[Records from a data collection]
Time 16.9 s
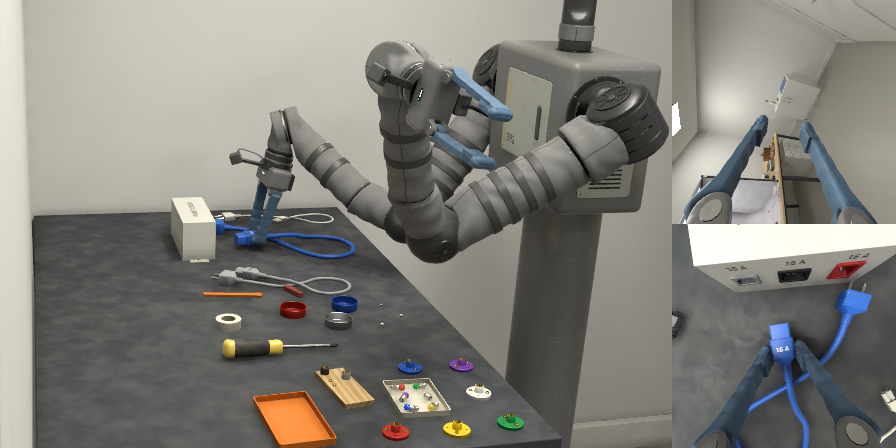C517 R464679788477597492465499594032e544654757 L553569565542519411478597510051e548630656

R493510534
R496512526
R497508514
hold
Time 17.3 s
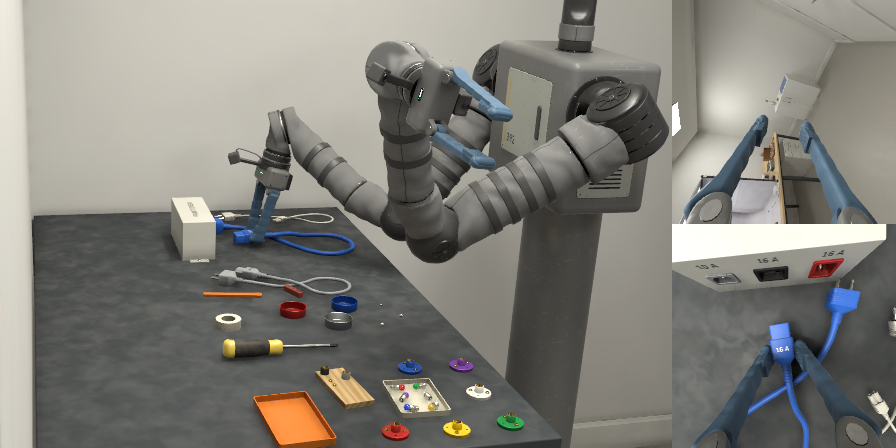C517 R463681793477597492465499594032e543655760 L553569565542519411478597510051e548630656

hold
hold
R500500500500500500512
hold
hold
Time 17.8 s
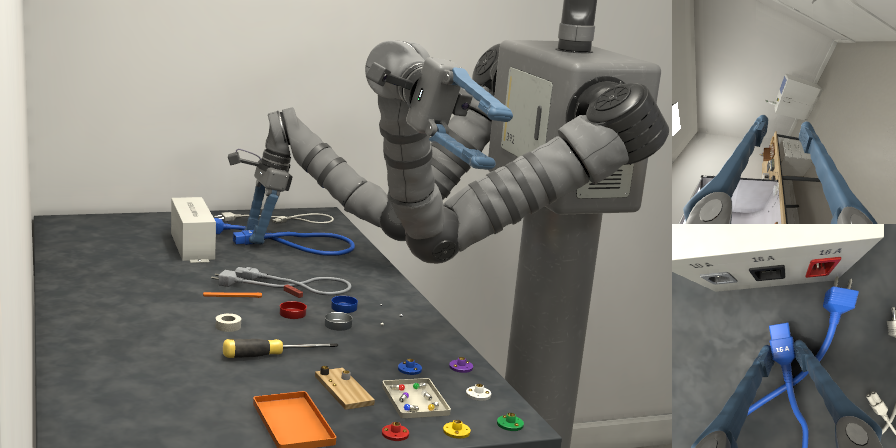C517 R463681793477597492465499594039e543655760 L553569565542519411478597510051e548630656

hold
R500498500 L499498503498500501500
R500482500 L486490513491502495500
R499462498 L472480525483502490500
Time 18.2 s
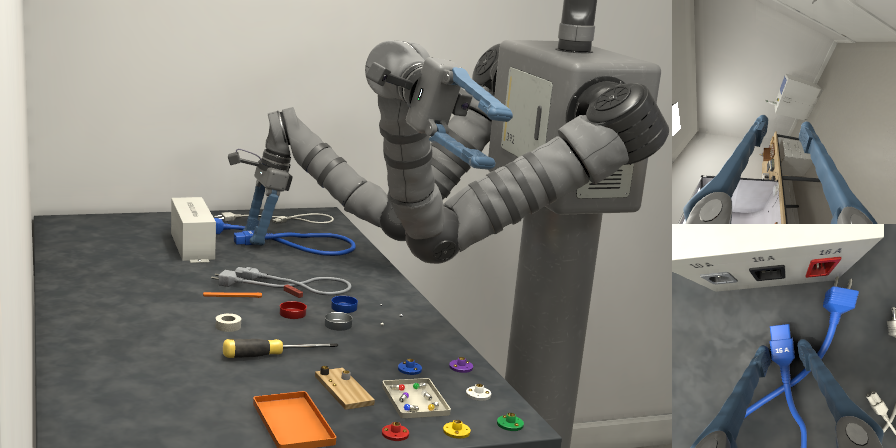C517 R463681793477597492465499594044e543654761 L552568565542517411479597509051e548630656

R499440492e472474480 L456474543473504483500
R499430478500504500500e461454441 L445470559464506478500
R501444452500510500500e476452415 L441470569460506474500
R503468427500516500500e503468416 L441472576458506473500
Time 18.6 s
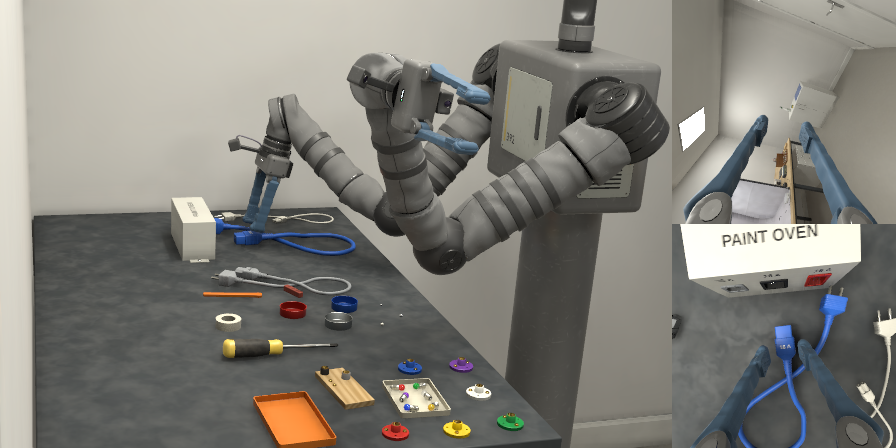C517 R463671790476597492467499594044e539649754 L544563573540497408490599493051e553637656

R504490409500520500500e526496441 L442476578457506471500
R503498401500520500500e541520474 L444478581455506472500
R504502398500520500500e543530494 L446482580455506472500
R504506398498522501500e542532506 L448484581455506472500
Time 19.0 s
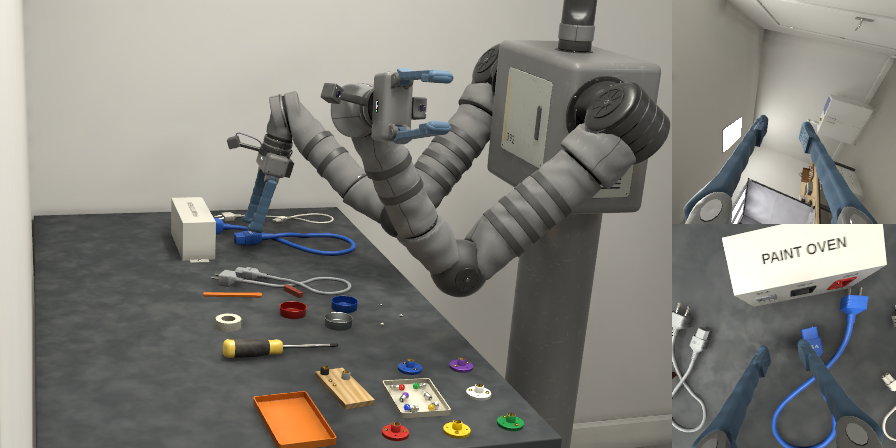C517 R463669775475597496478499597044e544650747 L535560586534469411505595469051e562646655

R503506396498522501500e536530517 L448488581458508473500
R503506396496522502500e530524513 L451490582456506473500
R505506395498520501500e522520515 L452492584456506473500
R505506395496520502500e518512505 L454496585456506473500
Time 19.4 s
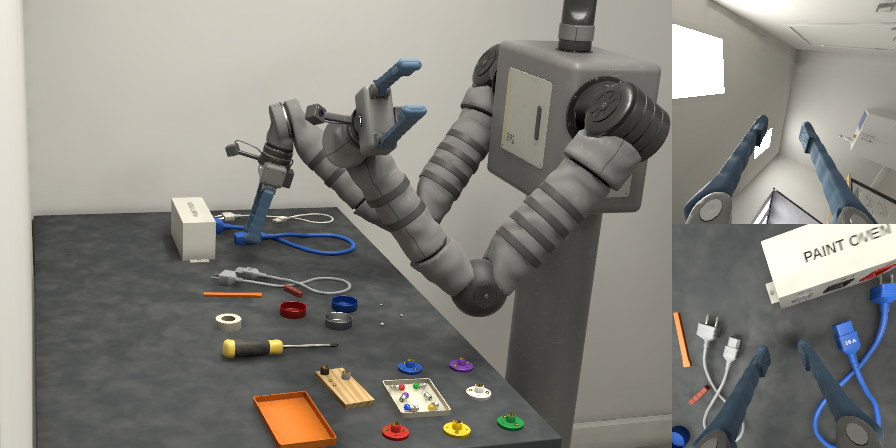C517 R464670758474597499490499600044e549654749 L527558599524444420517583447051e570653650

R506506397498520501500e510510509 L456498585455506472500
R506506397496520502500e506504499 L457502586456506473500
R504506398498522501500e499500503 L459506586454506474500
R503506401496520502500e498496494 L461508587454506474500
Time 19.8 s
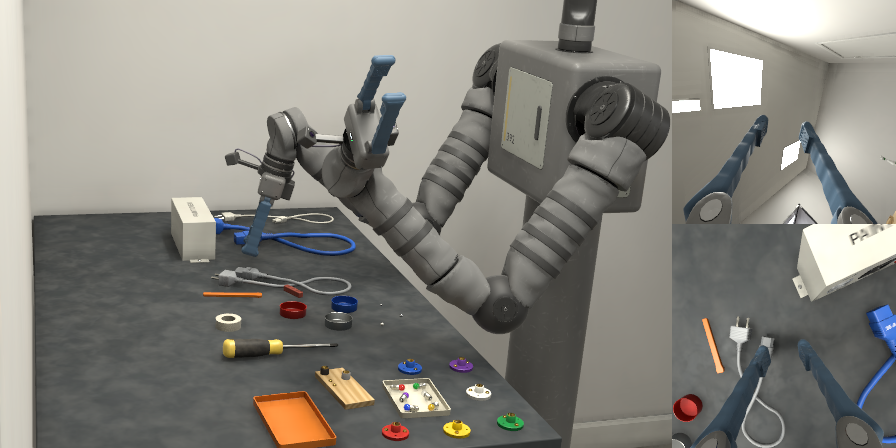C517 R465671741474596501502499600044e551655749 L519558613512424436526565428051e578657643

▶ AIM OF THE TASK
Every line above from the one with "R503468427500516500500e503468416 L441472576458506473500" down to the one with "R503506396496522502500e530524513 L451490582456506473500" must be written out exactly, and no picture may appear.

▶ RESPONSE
R503468427500516500500e503468416 L441472576458506473500
Time 18.6 s
C517 R463671790476597492467499594044e539649754 L544563573540497408490599493051e553637656

R504490409500520500500e526496441 L442476578457506471500
R503498401500520500500e541520474 L444478581455506472500
R504502398500520500500e543530494 L446482580455506472500
R504506398498522501500e542532506 L448484581455506472500
Time 19.0 s
C517 R463669775475597496478499597044e544650747 L535560586534469411505595469051e562646655

R503506396498522501500e536530517 L448488581458508473500
R503506396496522502500e530524513 L451490582456506473500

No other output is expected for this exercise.